Blood Tech
When the literal loss of human life becomes your metric
My hands are shaking as I type this. Because I don’t believe I have to.
For nearly two decades I've watched Kanban evolve into a way to *truly* see and acknowledge each other's burdens. To drag once invisible overwhelm out into the open, and to make work humane enough that we can actually care for one another at work instead of being crushed by it.
This morning I was greeted by a weapon’s platform using a kanban board as the last steps in a kill chain, turning visual flow and prioritization into a dashboard for deciding who gets to live and who gets to die ”more efficiently.” And I feel so physically sick and disgusted that something I’ve believed in, promoted, and used every day with every student and every client to help protect them from dehumanizing systems is now being used to perfect one. This isn’t some abstract concern for me - I know the impact of war first hand. At age 22 I sent my fiancé to one, and I've lived with what that does to a human body and the human spirit ever since, which is exactly why watching kanban wired into killing will never ever feel like a neutral “innovation” to me.

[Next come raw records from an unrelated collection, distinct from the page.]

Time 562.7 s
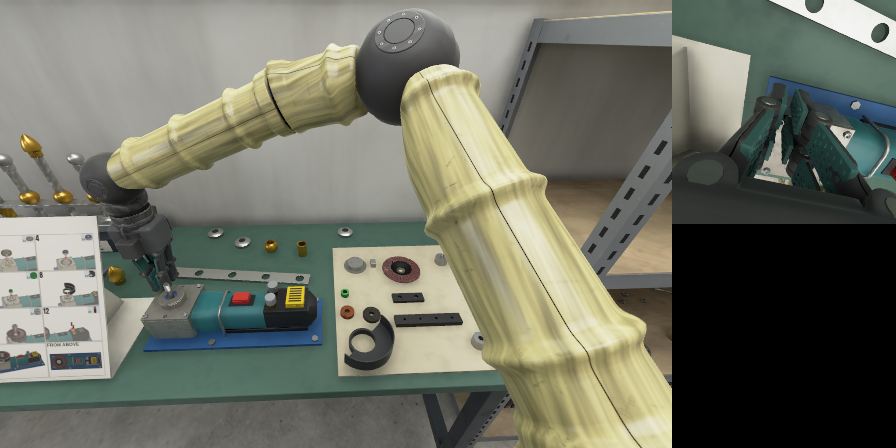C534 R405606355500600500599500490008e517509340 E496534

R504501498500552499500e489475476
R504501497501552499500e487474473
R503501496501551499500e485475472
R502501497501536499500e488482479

Jim Benson and I have always said that the kanban is a place to depersonalize issues, and when you do that you essentially re-personalize people. You move blame, anxiety, and moral judgment off the human and onto the work so the person is never reduced to a card to be moved, fixed, or removed.

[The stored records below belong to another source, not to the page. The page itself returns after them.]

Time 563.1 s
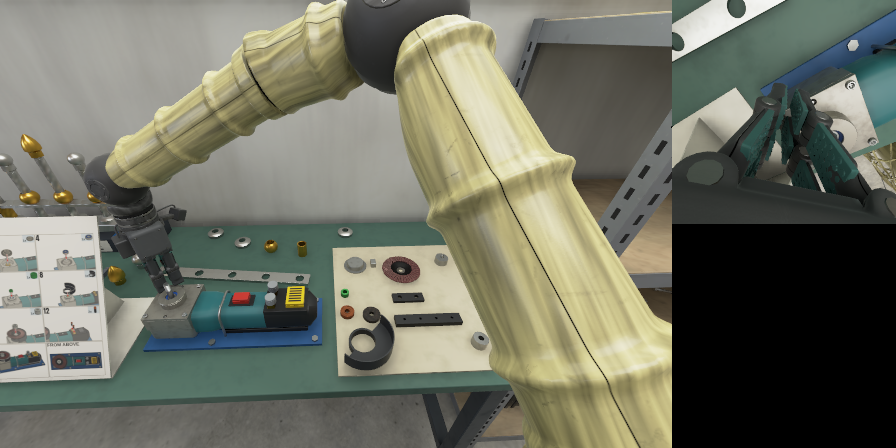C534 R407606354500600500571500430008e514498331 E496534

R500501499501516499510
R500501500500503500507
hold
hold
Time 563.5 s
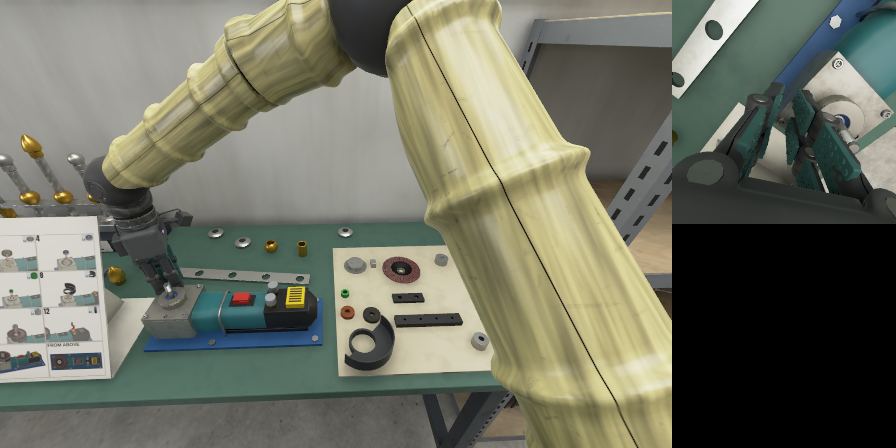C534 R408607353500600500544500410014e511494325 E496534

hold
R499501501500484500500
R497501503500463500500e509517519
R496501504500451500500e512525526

Tomorrow I have the honor of interviewing an 11-year old who has been using kanban for a fair part of his extraordinary little life. For him, this practice is exactly what it has always been at its best: a way for one small human to see his world more clearly, choose his next right action, and grow into someone who refuses to treat other people's lives as items on board. If kanban has any future worth fighting for, it's in the hands of kids like him, not in the hands of systems that turn human lives into workflow. That isn’t progress, it’s complicity.
And if this is what counts as innovation right now, then our moral imagination is broken along with our humanity.